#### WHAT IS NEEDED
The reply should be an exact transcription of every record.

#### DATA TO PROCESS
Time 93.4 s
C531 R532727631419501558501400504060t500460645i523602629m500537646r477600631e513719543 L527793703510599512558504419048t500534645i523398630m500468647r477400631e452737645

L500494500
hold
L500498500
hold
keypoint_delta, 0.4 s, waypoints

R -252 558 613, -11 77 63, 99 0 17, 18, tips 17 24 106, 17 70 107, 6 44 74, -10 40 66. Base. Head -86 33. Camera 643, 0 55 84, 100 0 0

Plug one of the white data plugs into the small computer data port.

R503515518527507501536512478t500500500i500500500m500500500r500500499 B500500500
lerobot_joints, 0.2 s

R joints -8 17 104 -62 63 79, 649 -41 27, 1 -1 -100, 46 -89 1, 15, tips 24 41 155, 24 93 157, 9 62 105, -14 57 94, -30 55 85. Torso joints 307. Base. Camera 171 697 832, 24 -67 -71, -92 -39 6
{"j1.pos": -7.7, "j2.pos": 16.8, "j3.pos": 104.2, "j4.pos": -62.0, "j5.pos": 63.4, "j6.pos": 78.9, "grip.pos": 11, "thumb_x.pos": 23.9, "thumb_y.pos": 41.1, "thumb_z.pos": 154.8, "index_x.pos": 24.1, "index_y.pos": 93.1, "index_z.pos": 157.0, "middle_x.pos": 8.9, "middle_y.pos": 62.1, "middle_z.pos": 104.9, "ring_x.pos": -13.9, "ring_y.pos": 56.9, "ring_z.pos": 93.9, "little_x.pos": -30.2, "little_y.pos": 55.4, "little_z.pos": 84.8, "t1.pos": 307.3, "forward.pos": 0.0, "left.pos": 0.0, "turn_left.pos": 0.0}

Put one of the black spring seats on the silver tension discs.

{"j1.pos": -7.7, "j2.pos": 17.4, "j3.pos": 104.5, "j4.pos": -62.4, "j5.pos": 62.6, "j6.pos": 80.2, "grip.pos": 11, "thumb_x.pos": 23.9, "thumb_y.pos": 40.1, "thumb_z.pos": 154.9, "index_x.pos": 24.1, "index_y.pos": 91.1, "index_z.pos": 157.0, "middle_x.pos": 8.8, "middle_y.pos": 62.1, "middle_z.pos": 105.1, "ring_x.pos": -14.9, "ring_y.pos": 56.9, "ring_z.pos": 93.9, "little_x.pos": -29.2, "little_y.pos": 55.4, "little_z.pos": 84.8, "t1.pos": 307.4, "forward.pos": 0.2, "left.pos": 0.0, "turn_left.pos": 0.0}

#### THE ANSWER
Time 93.4 s
C531 R532727631419501558501400504060t500460645i523602629m500537646r477600631e513719543 L527793703510599512558504419048t500534645i523398630m500468647r477400631e452737645

L500494500
hold
L500498500
hold
keypoint_delta, 0.4 s, waypoints

R -252 558 613, -11 77 63, 99 0 17, 18, tips 17 24 106, 17 70 107, 6 44 74, -10 40 66. Base. Head -86 33. Camera 643, 0 55 84, 100 0 0

Plug one of the white data plugs into the small computer data port.

R503515518527507501536512478t500500500i500500500m500500500r500500499 B500500500
lerobot_joints, 0.2 s

R joints -8 17 104 -62 63 79, 649 -41 27, 1 -1 -100, 46 -89 1, 15, tips 24 41 155, 24 93 157, 9 62 105, -14 57 94, -30 55 85. Torso joints 307. Base. Camera 171 697 832, 24 -67 -71, -92 -39 6
{"j1.pos": -7.7, "j2.pos": 16.8, "j3.pos": 104.2, "j4.pos": -62.0, "j5.pos": 63.4, "j6.pos": 78.9, "grip.pos": 11, "thumb_x.pos": 23.9, "thumb_y.pos": 41.1, "thumb_z.pos": 154.8, "index_x.pos": 24.1, "index_y.pos": 93.1, "index_z.pos": 157.0, "middle_x.pos": 8.9, "middle_y.pos": 62.1, "middle_z.pos": 104.9, "ring_x.pos": -13.9, "ring_y.pos": 56.9, "ring_z.pos": 93.9, "little_x.pos": -30.2, "little_y.pos": 55.4, "little_z.pos": 84.8, "t1.pos": 307.3, "forward.pos": 0.0, "left.pos": 0.0, "turn_left.pos": 0.0}

Put one of the black spring seats on the silver tension discs.

{"j1.pos": -7.7, "j2.pos": 17.4, "j3.pos": 104.5, "j4.pos": -62.4, "j5.pos": 62.6, "j6.pos": 80.2, "grip.pos": 11, "thumb_x.pos": 23.9, "thumb_y.pos": 40.1, "thumb_z.pos": 154.9, "index_x.pos": 24.1, "index_y.pos": 91.1, "index_z.pos": 157.0, "middle_x.pos": 8.8, "middle_y.pos": 62.1, "middle_z.pos": 105.1, "ring_x.pos": -14.9, "ring_y.pos": 56.9, "ring_z.pos": 93.9, "little_x.pos": -29.2, "little_y.pos": 55.4, "little_z.pos": 84.8, "t1.pos": 307.4, "forward.pos": 0.2, "left.pos": 0.0, "turn_left.pos": 0.0}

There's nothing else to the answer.